Стало известно, что командовать союзными войсками будет светлейший дон Хуан Австрийский, побочный брат доброго нашего короля дона Филиппа, говорили о каких-то необычайных приготовлениях к войне, – все это воспламеняло мой дух и вызывало желание принять участие в ожидаемом походе. И хотя меня обнадеживали и даже прямо обещали, что при первом же случае я буду произведен в капитаны, я решился бросить все и уехать, и я, точно, прибыл в Италию, – прибыл как раз, когда по счастливой случайности сеньор дон Хуан Австрийский намеревался из Генуи выехать в Неаполь, чтобы соединиться с венецианским флотом, каковое соединение впоследствии и произошло в Мессине. Словом, я участвовал в удачнейшем этом походе уже в чине капитана-от-инфантерии, каковым высоким чином я обязан не столько моим заслугам, сколько моей счастливой звезде.
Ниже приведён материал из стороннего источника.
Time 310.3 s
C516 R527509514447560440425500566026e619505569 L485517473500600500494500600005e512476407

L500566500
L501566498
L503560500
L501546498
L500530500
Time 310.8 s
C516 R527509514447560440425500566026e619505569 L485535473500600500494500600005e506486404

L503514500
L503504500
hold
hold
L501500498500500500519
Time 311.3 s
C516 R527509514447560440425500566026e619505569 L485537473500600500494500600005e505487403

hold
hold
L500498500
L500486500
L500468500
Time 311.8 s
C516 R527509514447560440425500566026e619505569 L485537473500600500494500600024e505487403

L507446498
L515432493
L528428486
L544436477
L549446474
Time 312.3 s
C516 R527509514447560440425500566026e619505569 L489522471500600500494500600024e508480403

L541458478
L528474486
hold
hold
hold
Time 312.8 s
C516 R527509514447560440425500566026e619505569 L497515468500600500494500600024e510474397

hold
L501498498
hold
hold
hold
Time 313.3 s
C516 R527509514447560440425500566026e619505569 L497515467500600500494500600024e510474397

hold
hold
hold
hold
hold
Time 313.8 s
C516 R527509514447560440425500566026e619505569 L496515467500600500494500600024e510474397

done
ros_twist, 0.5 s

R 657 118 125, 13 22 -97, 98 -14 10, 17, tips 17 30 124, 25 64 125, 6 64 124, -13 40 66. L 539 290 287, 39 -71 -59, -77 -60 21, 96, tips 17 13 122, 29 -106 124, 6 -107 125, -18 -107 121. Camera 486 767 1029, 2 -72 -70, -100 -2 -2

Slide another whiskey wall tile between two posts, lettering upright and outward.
Но в столь радостный для христиан день, когда наконец рассеялось заблужение, в коем пребывали весь мир и все народы, полагавшие, что турки на море непобедимы, в тот день, говорю я, когда оттоманские спесь и гордыня были развеяны в прах, из стольких счастливцев (ибо христиане, сложившие голову в этом бою, еще счастливее тех, кто остался жив и вышел победителем) я один оказался несчастным; в самом деле, будь это во времена Древнего Рима, я мог бы ожидать морского победного венка, а вместо этого в ту самую ночь, что сменила столь славный день, я увидел на руках своих цепи, а на ногах кандалы. Вот как это случилось. Алжирский король Улудж-Али[210], дерзкий и удачливый корсар, напал на флагманскую галеру Мальтийского ордена[211] и разгромил ее, так что остались живы на ней всего лишь три воина, да и те были тяжело ранены, но тут на помощь к ней устремилась флагманская галера Джованни Андреа[212], на которой со своей ротой находился и я. И, как это в подобных случаях полагается, я прыгнул на неприятельскую галеру, но в эту самую минуту она отделилась от нашей, в силу чего мои солдаты не могли за мною последовать, и вышло так, что я очутился один среди врагов, коим я не мог оказать сопротивление по причине их многочисленности, – словом, весь израненный, я попал к ним в плен. Как вы, вероятно, знаете, сеньоры, Улудж-Али со всею своею эскадрою спасся, и вот я очутился у него в руках – один-единственный скорбящий из числа стольких ликующих, один-единственный пленник из числа стольких свободных, ибо в тот день пятнадцать тысяч христиан, гребцов на турецких судах, обрели наконец желанную свободу.